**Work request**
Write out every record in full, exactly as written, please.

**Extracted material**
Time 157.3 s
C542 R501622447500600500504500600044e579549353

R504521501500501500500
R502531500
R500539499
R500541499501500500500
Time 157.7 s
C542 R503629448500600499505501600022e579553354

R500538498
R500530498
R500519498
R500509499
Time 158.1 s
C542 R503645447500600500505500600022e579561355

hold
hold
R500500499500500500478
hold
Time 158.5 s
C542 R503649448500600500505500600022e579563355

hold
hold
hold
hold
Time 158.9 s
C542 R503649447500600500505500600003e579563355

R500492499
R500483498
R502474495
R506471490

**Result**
Time 157.3 s
C542 R501622447500600500504500600044e579549353

R504521501500501500500
R502531500
R500539499
R500541499501500500500
Time 157.7 s
C542 R503629448500600499505501600022e579553354

R500538498
R500530498
R500519498
R500509499
Time 158.1 s
C542 R503645447500600500505500600022e579561355

hold
hold
R500500499500500500478
hold
Time 158.5 s
C542 R503649448500600500505500600022e579563355

hold
hold
hold
hold
Time 158.9 s
C542 R503649447500600500505500600003e579563355

R500492499
R500483498
R502474495
R506471490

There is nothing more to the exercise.